NFL Summary

Sun Dec 10 09:24:29 EST 1995

Micheal Perrone writes:
>   I think that the NFL results point towards what I feel are extremely
>   interesting research topics:
> ...
>      Can we identify a set of assumptions that are equivalent to the
>      assumption that CV model selection improves generalization?

CV is nothing more than the random sampling of prediction ability.  If the
average over the ensemble of samplings of this ability on 2 different models A
and B come out showing that A is better than B, then by definition A is better
than B.  This assumes only that the true domain and the ensemble of all
samplings coincide.  Therefore CV will not, on average, cause a LOSS in
prediction ability.  That is, when it fails, it fails gracefully,
on average.  It cannot be consistently deceptive.

(A quick note:  Sometimes it is advocated that a complexity 
parameter be set by splitting the data set into training and testing,
and using CV.  Then with the complexity parameter fixed the
whole data set can be used to train the other parameters.
Behind this is an ASSUMPTION about the independence of the 
complexity from the other parameters.  Of course it often works
in practice, but it violates the principle in the above paragraph,
so I do not count this as real CV here.)

Two prerequisites exist to obtain a GAIN with CV

	1) The objective function must be "compressible".  I.e., it cannot 
	   be noise.
        2) We must have a model which can recognize the structure in 
           the data.  This structure might be quite hard to see, as in chaotic
	   signals.  

I think NFL says that on average CV will not obtain GAINful results, because
the chance that a randomly selected problem and a randomly selected algorithm
will hit it off is vanishingly small.  (Or even any fixed problem and a
randomly selected algorithm.)

But I think it tells us something more important as well.  It tells us that
not using CV means we are always implicitly trusting our a priori knowledge.
Any reasonable learning algorithm can always predict the training data, or a
"smoothed" version of it.  But because of the NFL theorem, this, over the
ensemble of all algorithms and problems, means nothing.  On average there will
be no improvement in the off training set error.  Fortunately, CV will report
this fact by showing a zero correlation between prediction and true value on
the off training set data. (Of course this is only the performance of CV on
average over the ensemble of off training set datas; CV may be deceptive for a
single off training set data.)  Thus, we shouldn't think we can do away with
CV unless we admit to having great faith in our prior.

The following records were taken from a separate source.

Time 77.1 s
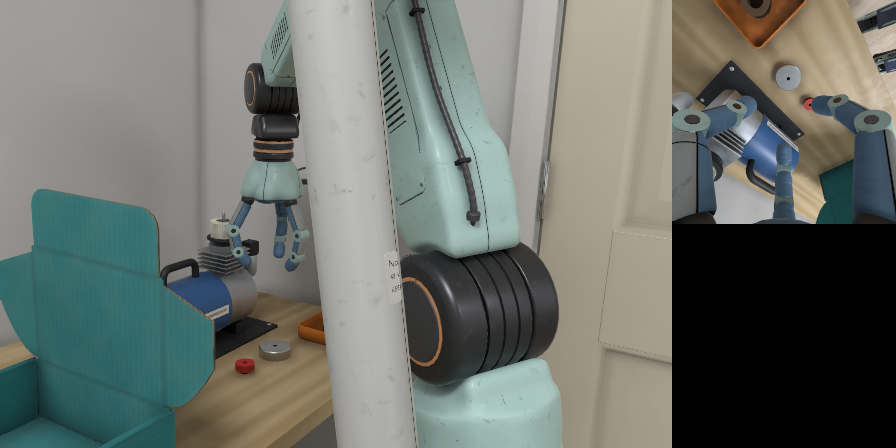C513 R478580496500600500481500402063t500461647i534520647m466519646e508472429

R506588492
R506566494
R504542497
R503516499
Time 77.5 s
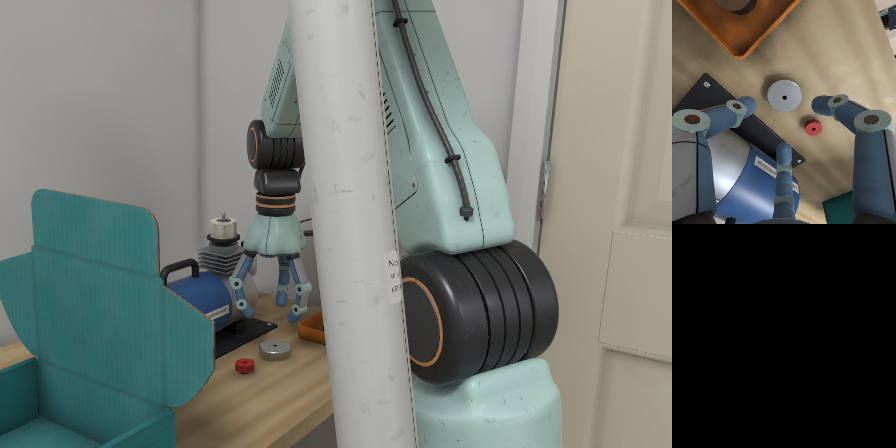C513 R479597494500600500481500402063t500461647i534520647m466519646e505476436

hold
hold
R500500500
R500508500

Going back to NFL, I think it poses another very interesting problem:
Supposing we have "a foot in the door".  That is, an algorithm which makes
some sense of the data by showing some degree of prediction capability.  Can
we always use this prediction ability to gain better prediction ability?  Is
there some kind of ability to perform something like steepest descent over the
space of algorithms, ONCE we are started on a slope?  Is there a provable 
snowball effect?

I think NFL reminds us that we are already rolling down the hill,
and we shouldn't think otherwise.

Craig Hicks
Tokyo Institute of Technology